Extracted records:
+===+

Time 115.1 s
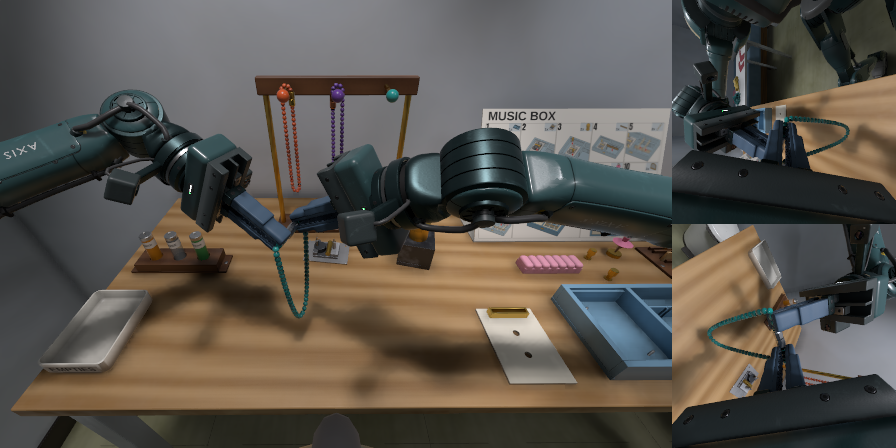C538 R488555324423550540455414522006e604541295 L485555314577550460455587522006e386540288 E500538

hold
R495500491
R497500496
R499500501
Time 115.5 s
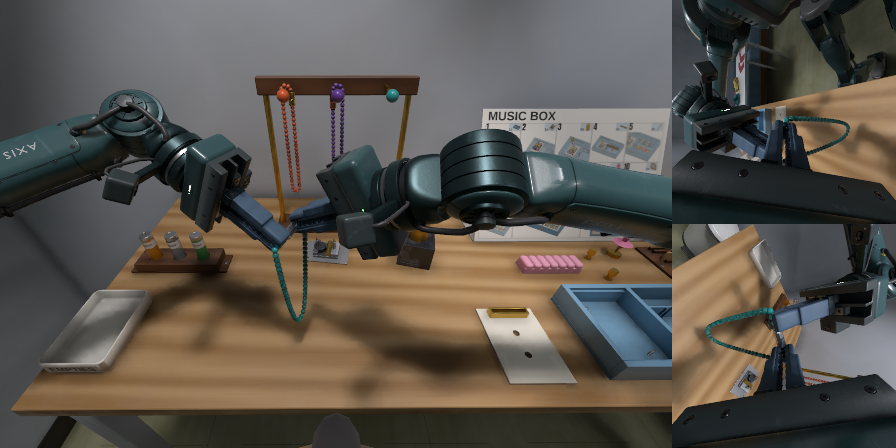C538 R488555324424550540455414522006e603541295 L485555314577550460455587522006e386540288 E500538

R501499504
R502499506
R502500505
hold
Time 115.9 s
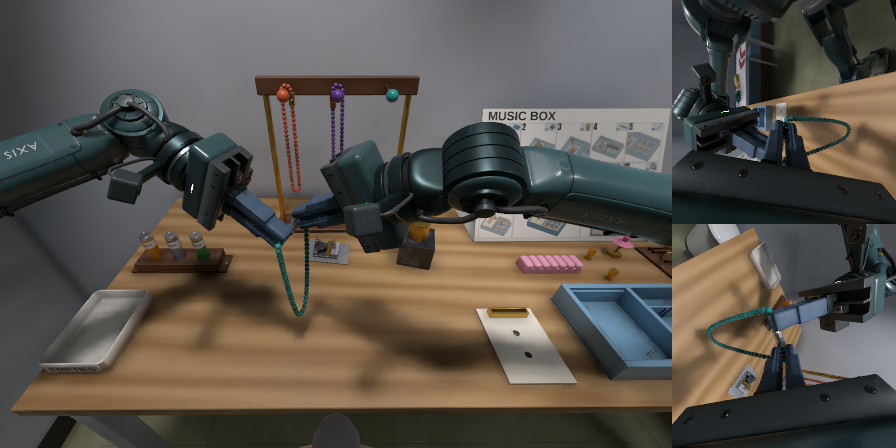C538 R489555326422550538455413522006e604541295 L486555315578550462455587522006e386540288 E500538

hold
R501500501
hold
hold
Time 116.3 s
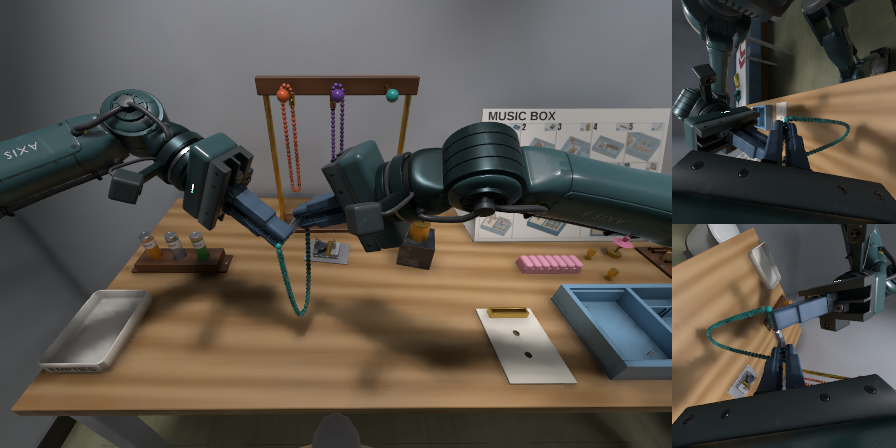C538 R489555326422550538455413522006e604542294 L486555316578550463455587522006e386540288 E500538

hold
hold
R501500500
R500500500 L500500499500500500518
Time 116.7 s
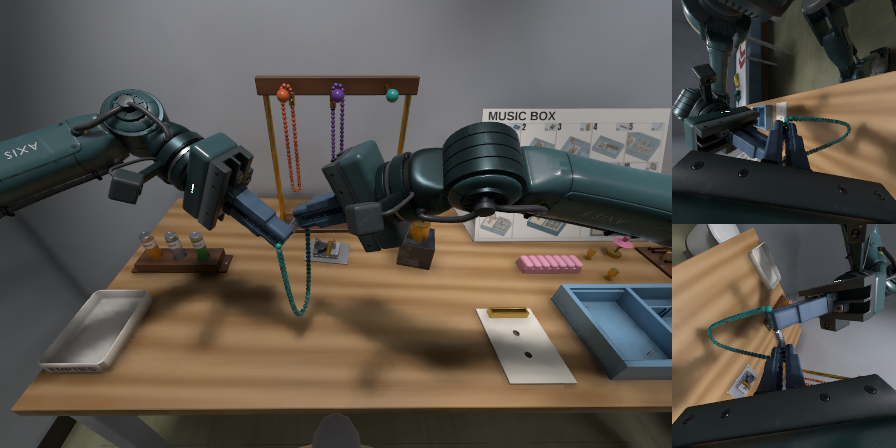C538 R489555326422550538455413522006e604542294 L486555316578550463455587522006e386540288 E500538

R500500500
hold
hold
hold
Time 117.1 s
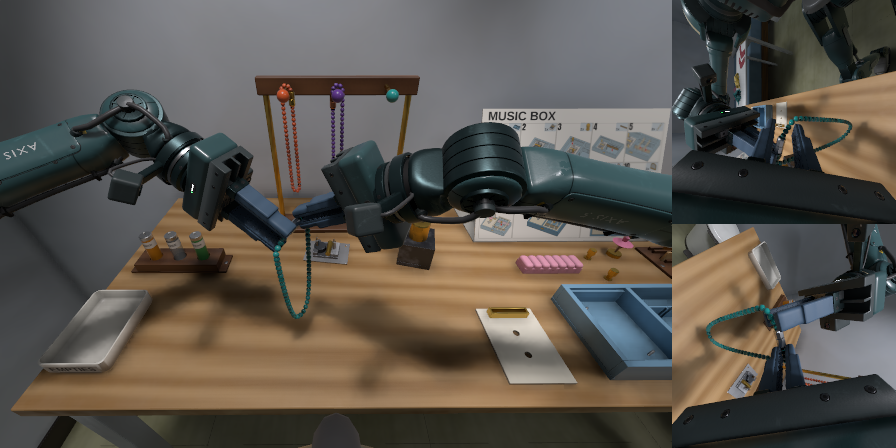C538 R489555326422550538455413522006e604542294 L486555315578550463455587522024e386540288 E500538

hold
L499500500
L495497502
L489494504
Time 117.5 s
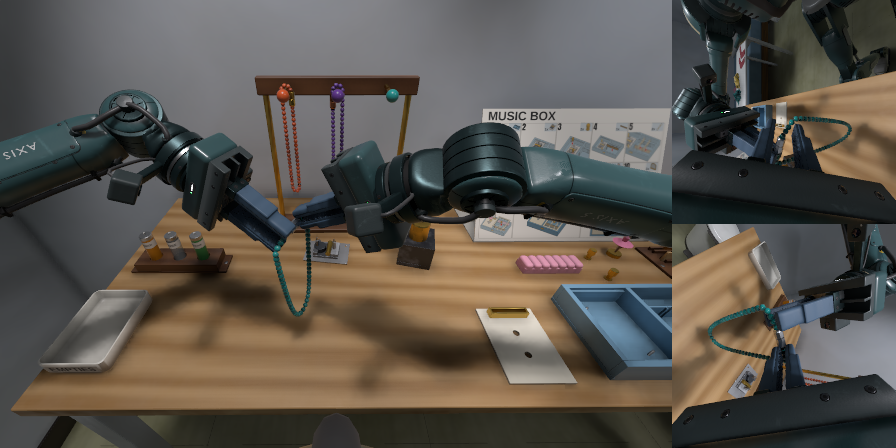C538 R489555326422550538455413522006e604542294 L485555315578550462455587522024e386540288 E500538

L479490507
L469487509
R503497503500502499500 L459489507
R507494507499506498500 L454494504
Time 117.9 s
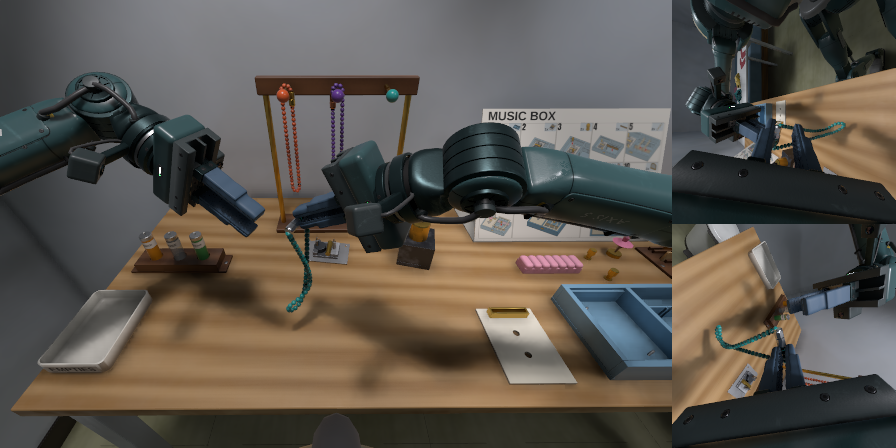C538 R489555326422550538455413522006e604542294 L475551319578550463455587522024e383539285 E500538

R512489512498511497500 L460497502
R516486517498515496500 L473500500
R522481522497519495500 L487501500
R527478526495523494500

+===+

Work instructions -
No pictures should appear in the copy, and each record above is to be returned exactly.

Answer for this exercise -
Time 115.1 s
C538 R488555324423550540455414522006e604541295 L485555314577550460455587522006e386540288 E500538

hold
R495500491
R497500496
R499500501
Time 115.5 s
C538 R488555324424550540455414522006e603541295 L485555314577550460455587522006e386540288 E500538

R501499504
R502499506
R502500505
hold
Time 115.9 s
C538 R489555326422550538455413522006e604541295 L486555315578550462455587522006e386540288 E500538

hold
R501500501
hold
hold
Time 116.3 s
C538 R489555326422550538455413522006e604542294 L486555316578550463455587522006e386540288 E500538

hold
hold
R501500500
R500500500 L500500499500500500518
Time 116.7 s
C538 R489555326422550538455413522006e604542294 L486555316578550463455587522006e386540288 E500538

R500500500
hold
hold
hold
Time 117.1 s
C538 R489555326422550538455413522006e604542294 L486555315578550463455587522024e386540288 E500538

hold
L499500500
L495497502
L489494504
Time 117.5 s
C538 R489555326422550538455413522006e604542294 L485555315578550462455587522024e386540288 E500538

L479490507
L469487509
R503497503500502499500 L459489507
R507494507499506498500 L454494504
Time 117.9 s
C538 R489555326422550538455413522006e604542294 L475551319578550463455587522024e383539285 E500538

R512489512498511497500 L460497502
R516486517498515496500 L473500500
R522481522497519495500 L487501500
R527478526495523494500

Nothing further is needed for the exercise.